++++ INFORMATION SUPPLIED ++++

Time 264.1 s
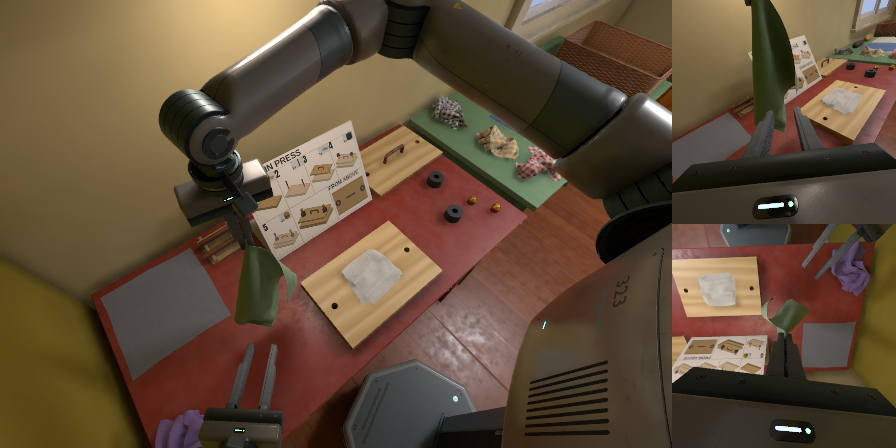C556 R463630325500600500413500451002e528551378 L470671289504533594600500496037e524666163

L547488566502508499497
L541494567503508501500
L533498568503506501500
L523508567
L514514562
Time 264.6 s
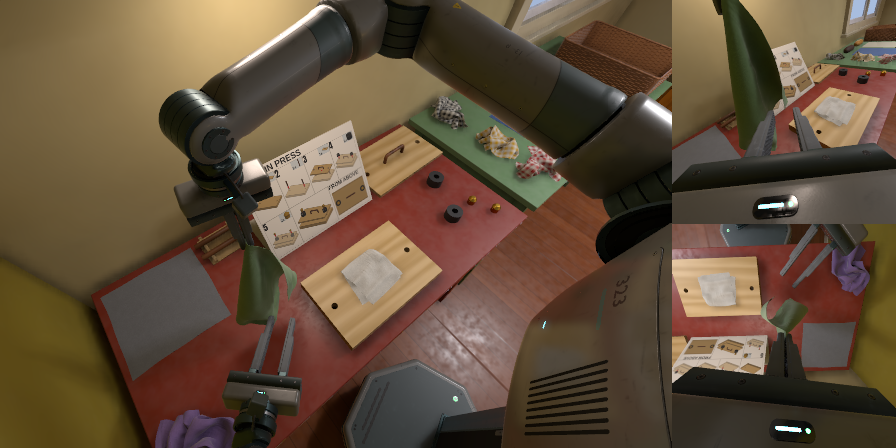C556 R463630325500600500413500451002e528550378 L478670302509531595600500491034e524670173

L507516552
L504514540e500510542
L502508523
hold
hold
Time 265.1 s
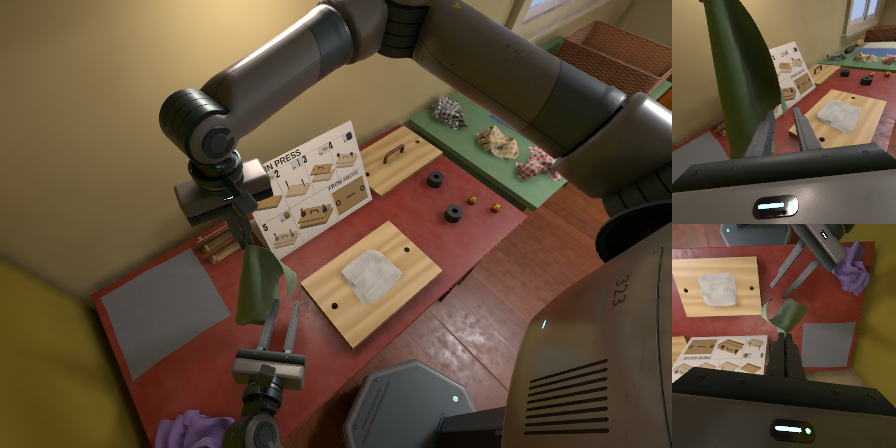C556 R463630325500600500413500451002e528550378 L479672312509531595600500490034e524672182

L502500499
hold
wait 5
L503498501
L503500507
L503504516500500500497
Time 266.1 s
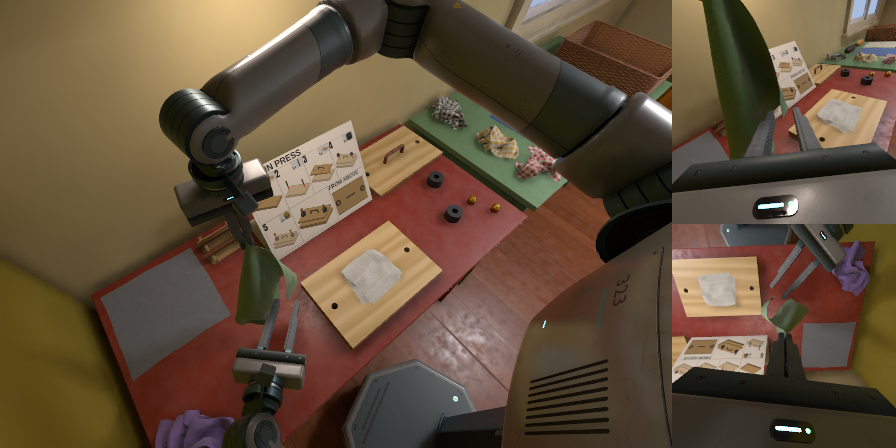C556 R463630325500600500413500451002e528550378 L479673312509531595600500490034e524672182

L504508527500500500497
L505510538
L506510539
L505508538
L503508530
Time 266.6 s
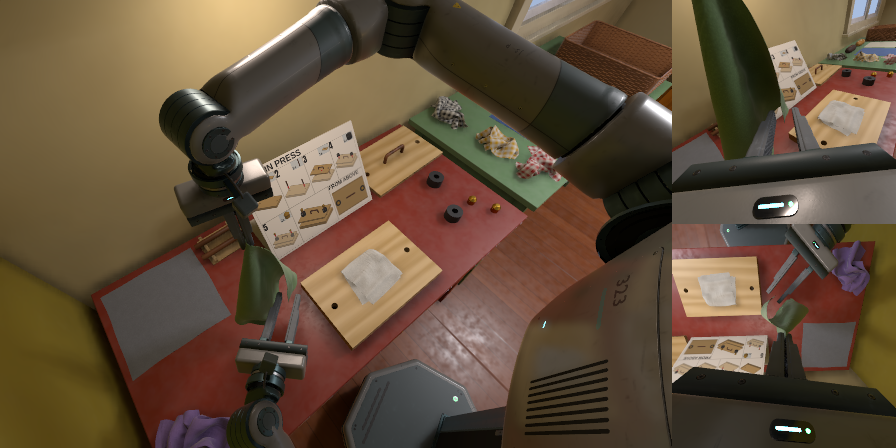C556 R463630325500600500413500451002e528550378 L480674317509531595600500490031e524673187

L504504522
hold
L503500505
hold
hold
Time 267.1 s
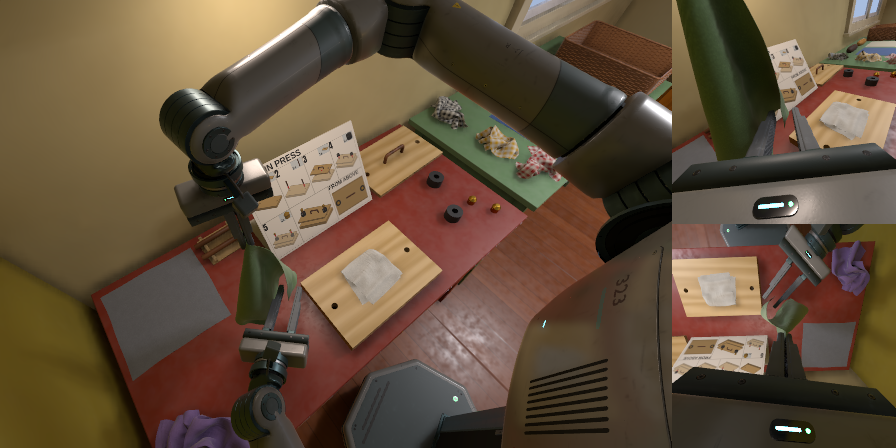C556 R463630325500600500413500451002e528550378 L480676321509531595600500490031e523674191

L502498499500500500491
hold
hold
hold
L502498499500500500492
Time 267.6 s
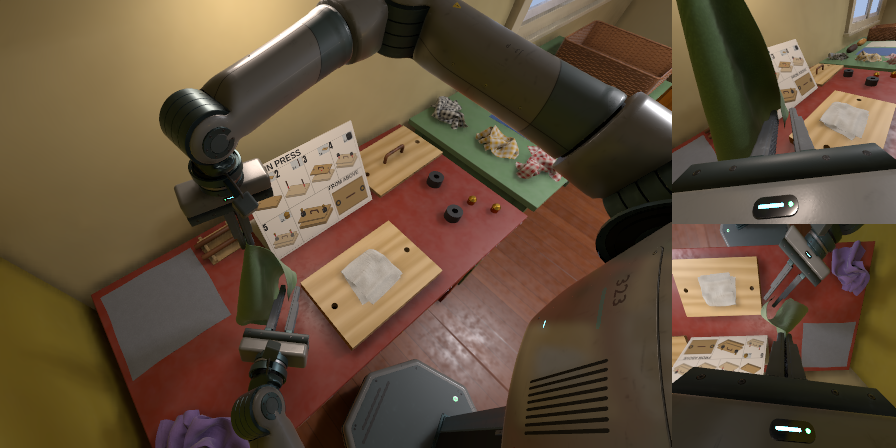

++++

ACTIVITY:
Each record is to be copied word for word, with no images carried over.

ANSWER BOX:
Time 264.1 s
C556 R463630325500600500413500451002e528551378 L470671289504533594600500496037e524666163

L547488566502508499497
L541494567503508501500
L533498568503506501500
L523508567
L514514562
Time 264.6 s
C556 R463630325500600500413500451002e528550378 L478670302509531595600500491034e524670173

L507516552
L504514540e500510542
L502508523
hold
hold
Time 265.1 s
C556 R463630325500600500413500451002e528550378 L479672312509531595600500490034e524672182

L502500499
hold
wait 5
L503498501
L503500507
L503504516500500500497
Time 266.1 s
C556 R463630325500600500413500451002e528550378 L479673312509531595600500490034e524672182

L504508527500500500497
L505510538
L506510539
L505508538
L503508530
Time 266.6 s
C556 R463630325500600500413500451002e528550378 L480674317509531595600500490031e524673187

L504504522
hold
L503500505
hold
hold
Time 267.1 s
C556 R463630325500600500413500451002e528550378 L480676321509531595600500490031e523674191

L502498499500500500491
hold
hold
hold
L502498499500500500492
Time 267.6 s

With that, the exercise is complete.